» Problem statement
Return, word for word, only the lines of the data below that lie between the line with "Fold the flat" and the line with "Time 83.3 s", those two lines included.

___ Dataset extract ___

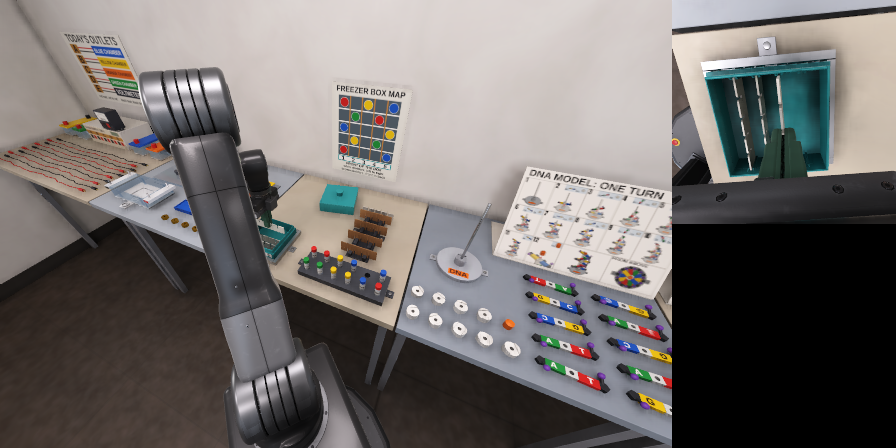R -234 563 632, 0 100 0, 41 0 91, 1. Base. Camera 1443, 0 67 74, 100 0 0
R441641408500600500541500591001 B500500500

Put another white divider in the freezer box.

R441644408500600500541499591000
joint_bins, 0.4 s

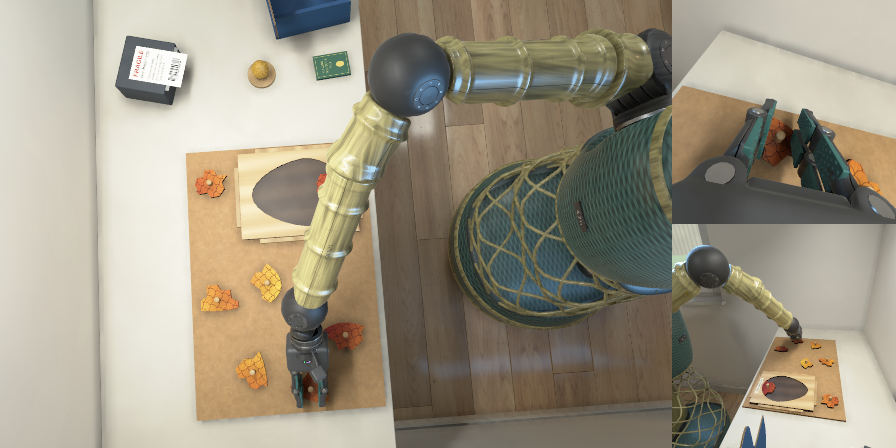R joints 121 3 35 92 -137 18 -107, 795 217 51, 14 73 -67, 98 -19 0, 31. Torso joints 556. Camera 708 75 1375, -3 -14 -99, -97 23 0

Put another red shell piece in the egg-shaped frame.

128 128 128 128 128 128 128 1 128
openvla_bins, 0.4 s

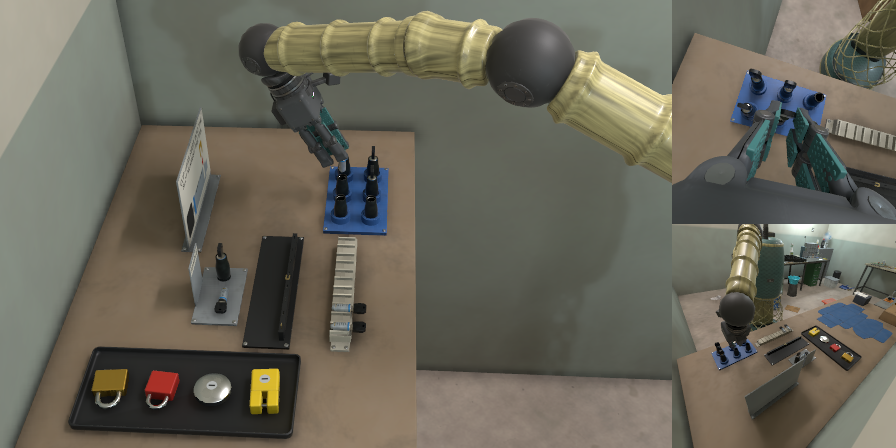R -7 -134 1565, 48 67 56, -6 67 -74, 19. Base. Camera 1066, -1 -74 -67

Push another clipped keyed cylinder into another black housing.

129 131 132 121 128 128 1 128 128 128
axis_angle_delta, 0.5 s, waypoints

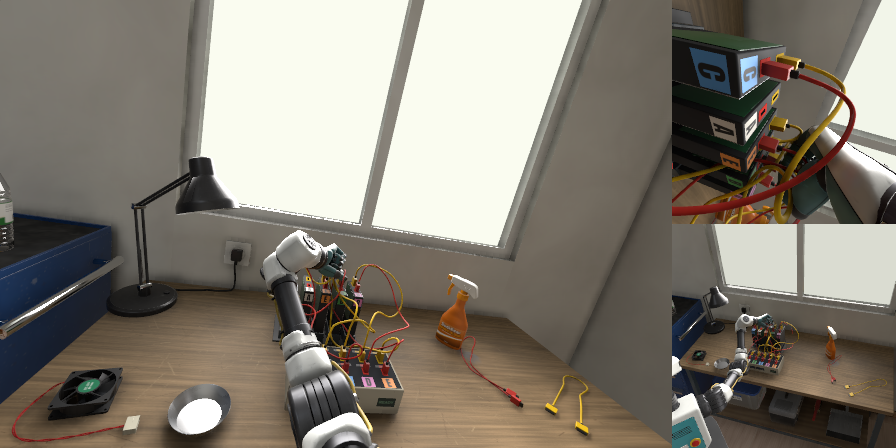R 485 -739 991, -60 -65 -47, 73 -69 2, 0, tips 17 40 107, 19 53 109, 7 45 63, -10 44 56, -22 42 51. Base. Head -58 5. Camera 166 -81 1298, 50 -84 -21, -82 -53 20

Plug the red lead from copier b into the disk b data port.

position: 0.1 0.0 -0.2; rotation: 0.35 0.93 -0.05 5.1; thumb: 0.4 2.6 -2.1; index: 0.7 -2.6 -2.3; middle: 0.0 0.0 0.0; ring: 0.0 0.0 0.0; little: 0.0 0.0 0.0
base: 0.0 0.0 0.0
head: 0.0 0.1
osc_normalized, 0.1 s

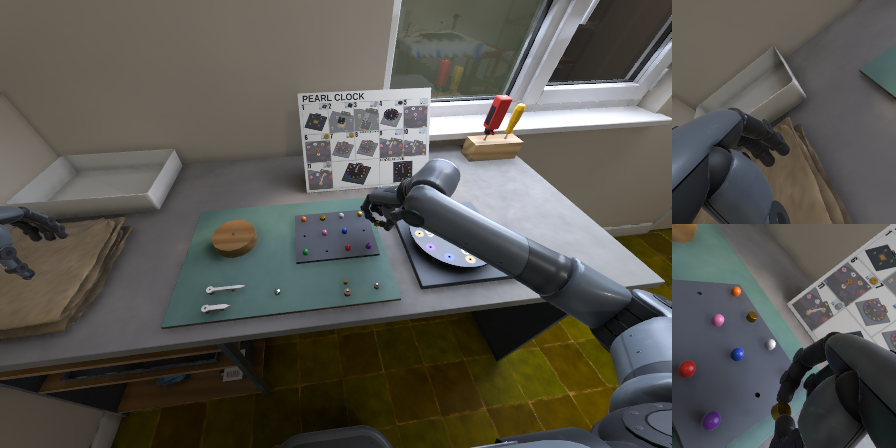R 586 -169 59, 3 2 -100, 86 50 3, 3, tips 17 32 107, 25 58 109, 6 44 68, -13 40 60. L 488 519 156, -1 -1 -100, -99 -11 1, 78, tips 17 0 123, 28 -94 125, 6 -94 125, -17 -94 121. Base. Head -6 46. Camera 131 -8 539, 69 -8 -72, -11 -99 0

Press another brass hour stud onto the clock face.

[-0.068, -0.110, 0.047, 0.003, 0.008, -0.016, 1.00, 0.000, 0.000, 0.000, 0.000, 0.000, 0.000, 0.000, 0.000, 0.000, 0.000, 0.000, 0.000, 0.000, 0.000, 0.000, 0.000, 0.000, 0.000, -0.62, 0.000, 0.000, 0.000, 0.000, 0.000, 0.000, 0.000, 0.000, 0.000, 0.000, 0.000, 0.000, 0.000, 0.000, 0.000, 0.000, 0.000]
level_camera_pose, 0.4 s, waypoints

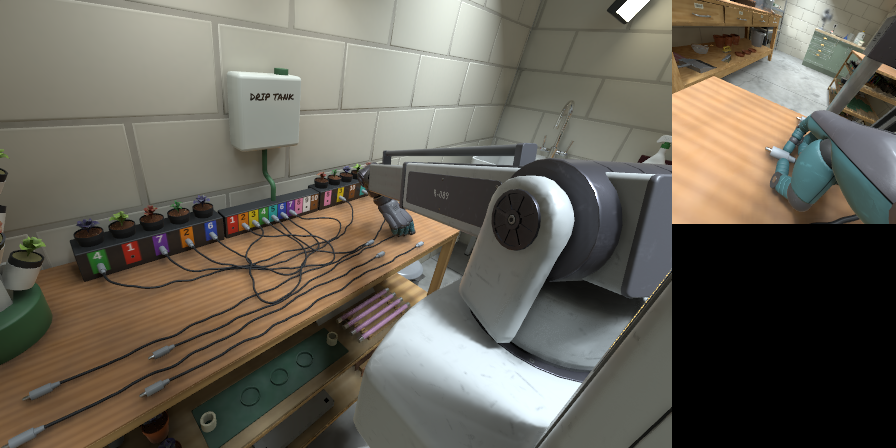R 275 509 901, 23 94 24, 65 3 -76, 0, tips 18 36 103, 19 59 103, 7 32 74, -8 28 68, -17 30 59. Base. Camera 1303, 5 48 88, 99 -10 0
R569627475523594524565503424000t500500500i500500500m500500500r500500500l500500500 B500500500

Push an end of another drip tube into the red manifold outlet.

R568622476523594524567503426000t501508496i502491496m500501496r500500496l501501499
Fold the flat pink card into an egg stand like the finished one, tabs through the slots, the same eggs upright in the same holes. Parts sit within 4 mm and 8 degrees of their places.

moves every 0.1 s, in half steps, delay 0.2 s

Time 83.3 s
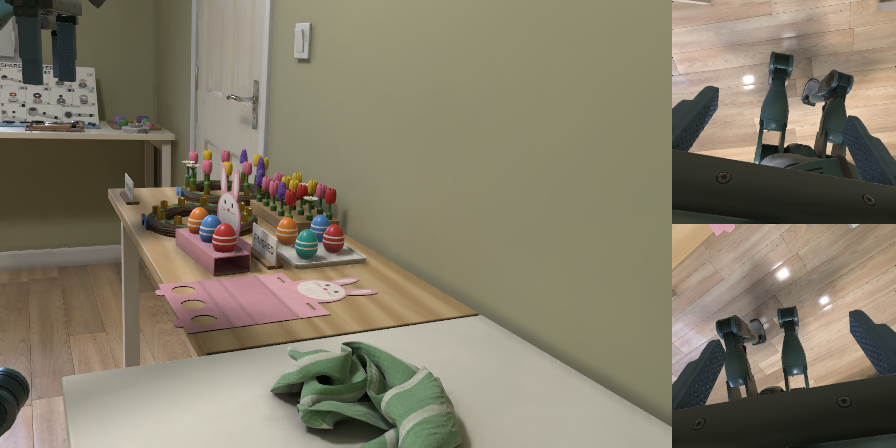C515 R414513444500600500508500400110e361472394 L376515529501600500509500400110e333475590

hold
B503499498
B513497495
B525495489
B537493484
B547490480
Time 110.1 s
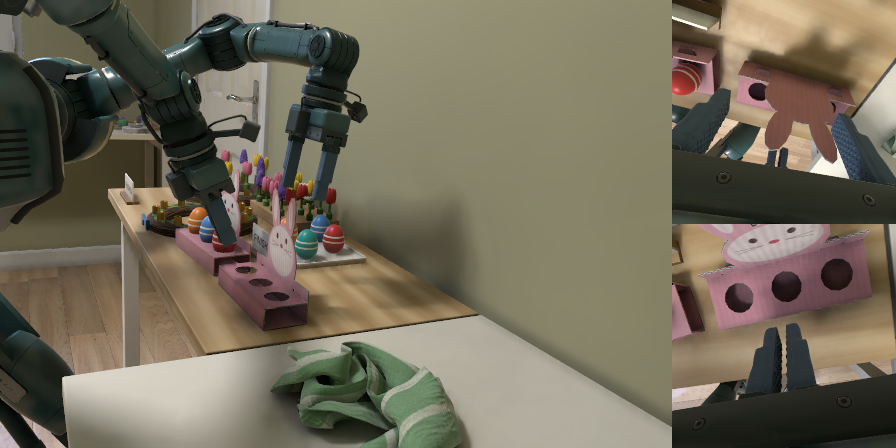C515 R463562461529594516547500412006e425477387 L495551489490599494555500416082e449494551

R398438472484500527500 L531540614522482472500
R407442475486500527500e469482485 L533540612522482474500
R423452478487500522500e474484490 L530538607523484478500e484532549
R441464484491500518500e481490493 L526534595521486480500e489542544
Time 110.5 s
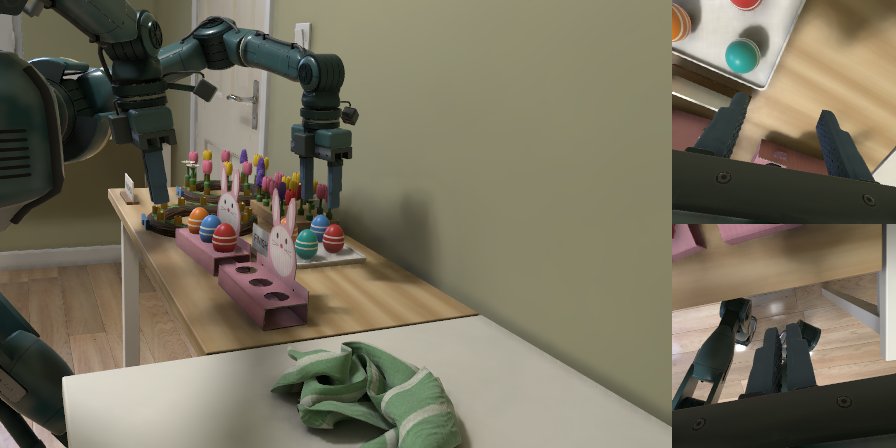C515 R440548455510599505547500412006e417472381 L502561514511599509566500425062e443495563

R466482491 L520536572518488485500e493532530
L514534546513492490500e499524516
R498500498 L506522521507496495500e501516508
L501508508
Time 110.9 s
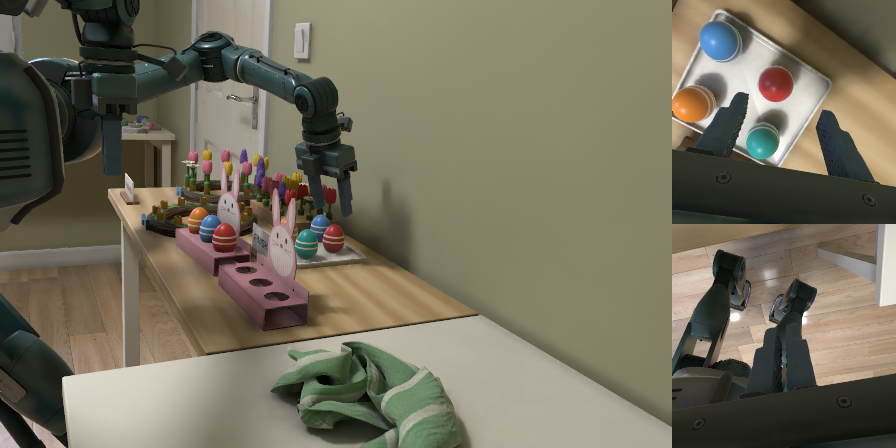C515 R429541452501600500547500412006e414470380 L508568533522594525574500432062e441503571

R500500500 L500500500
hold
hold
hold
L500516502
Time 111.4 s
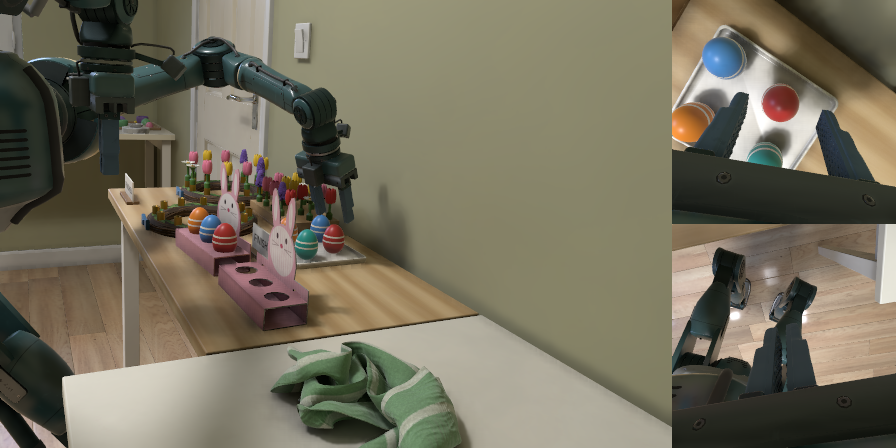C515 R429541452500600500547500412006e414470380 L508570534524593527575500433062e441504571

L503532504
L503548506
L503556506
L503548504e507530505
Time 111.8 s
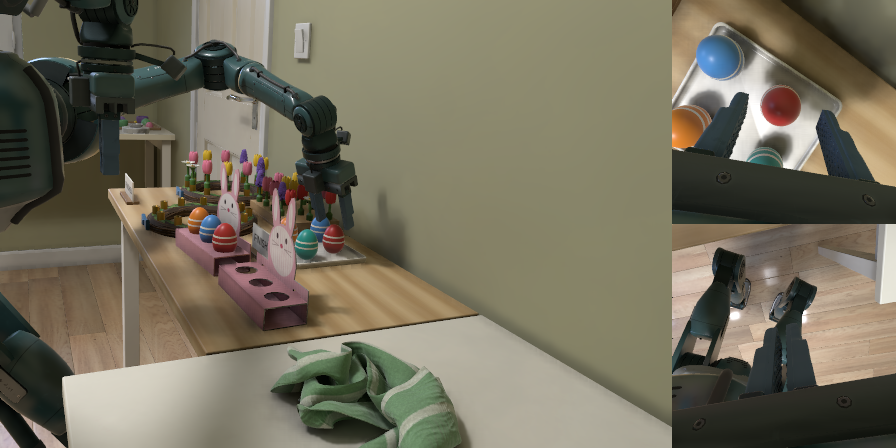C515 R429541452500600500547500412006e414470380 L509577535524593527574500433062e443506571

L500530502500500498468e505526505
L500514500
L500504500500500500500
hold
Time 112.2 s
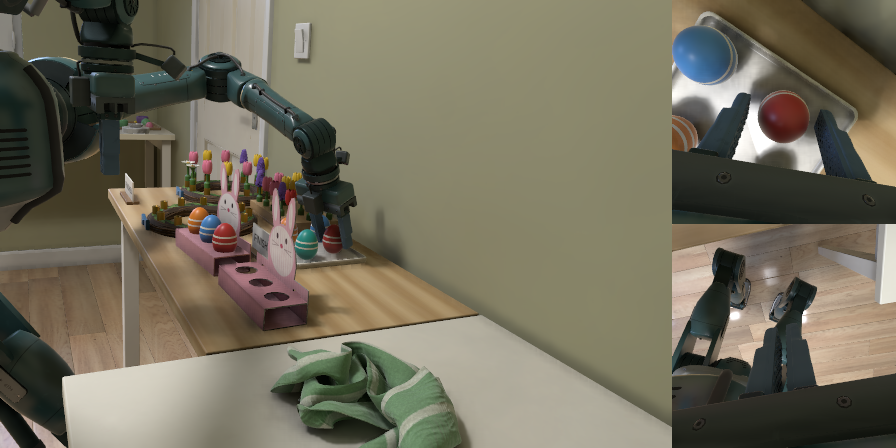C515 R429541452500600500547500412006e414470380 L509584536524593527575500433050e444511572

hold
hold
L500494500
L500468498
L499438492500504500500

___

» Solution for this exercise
Fold the flat pink card into an egg stand like the finished one, tabs through the slots, the same eggs upright in the same holes. Parts sit within 4 mm and 8 degrees of their places.

moves every 0.1 s, in half steps, delay 0.2 s

Time 83.3 s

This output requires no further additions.